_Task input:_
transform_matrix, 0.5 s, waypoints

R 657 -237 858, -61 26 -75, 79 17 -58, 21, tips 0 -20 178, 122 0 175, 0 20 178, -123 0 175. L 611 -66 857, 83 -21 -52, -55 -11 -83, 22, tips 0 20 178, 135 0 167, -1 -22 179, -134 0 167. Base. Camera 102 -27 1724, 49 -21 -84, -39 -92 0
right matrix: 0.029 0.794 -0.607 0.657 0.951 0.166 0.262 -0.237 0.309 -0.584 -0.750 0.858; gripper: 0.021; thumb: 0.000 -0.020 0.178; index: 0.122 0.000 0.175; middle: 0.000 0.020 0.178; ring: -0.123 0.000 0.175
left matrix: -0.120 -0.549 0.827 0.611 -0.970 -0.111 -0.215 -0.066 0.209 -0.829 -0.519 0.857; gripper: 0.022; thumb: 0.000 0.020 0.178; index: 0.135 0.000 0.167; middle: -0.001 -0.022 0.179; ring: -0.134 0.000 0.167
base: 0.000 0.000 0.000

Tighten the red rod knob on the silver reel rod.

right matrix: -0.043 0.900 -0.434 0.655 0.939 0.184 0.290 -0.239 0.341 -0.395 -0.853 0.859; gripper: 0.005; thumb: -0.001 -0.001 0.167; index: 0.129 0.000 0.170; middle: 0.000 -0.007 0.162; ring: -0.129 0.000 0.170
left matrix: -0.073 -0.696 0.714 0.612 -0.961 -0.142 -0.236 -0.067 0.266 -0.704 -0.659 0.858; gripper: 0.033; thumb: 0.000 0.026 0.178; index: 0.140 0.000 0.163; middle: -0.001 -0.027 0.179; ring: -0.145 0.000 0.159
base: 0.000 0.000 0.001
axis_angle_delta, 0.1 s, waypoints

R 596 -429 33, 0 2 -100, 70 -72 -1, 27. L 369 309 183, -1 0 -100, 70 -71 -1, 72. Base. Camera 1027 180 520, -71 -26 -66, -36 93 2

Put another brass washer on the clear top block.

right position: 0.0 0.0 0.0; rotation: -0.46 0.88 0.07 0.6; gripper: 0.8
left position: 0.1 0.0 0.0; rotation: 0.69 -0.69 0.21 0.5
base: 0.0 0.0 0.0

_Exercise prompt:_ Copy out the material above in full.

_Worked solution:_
transform_matrix, 0.5 s, waypoints

R 657 -237 858, -61 26 -75, 79 17 -58, 21, tips 0 -20 178, 122 0 175, 0 20 178, -123 0 175. L 611 -66 857, 83 -21 -52, -55 -11 -83, 22, tips 0 20 178, 135 0 167, -1 -22 179, -134 0 167. Base. Camera 102 -27 1724, 49 -21 -84, -39 -92 0
right matrix: 0.029 0.794 -0.607 0.657 0.951 0.166 0.262 -0.237 0.309 -0.584 -0.750 0.858; gripper: 0.021; thumb: 0.000 -0.020 0.178; index: 0.122 0.000 0.175; middle: 0.000 0.020 0.178; ring: -0.123 0.000 0.175
left matrix: -0.120 -0.549 0.827 0.611 -0.970 -0.111 -0.215 -0.066 0.209 -0.829 -0.519 0.857; gripper: 0.022; thumb: 0.000 0.020 0.178; index: 0.135 0.000 0.167; middle: -0.001 -0.022 0.179; ring: -0.134 0.000 0.167
base: 0.000 0.000 0.000

Tighten the red rod knob on the silver reel rod.

right matrix: -0.043 0.900 -0.434 0.655 0.939 0.184 0.290 -0.239 0.341 -0.395 -0.853 0.859; gripper: 0.005; thumb: -0.001 -0.001 0.167; index: 0.129 0.000 0.170; middle: 0.000 -0.007 0.162; ring: -0.129 0.000 0.170
left matrix: -0.073 -0.696 0.714 0.612 -0.961 -0.142 -0.236 -0.067 0.266 -0.704 -0.659 0.858; gripper: 0.033; thumb: 0.000 0.026 0.178; index: 0.140 0.000 0.163; middle: -0.001 -0.027 0.179; ring: -0.145 0.000 0.159
base: 0.000 0.000 0.001
axis_angle_delta, 0.1 s, waypoints

R 596 -429 33, 0 2 -100, 70 -72 -1, 27. L 369 309 183, -1 0 -100, 70 -71 -1, 72. Base. Camera 1027 180 520, -71 -26 -66, -36 93 2

Put another brass washer on the clear top block.

right position: 0.0 0.0 0.0; rotation: -0.46 0.88 0.07 0.6; gripper: 0.8
left position: 0.1 0.0 0.0; rotation: 0.69 -0.69 0.21 0.5
base: 0.0 0.0 0.0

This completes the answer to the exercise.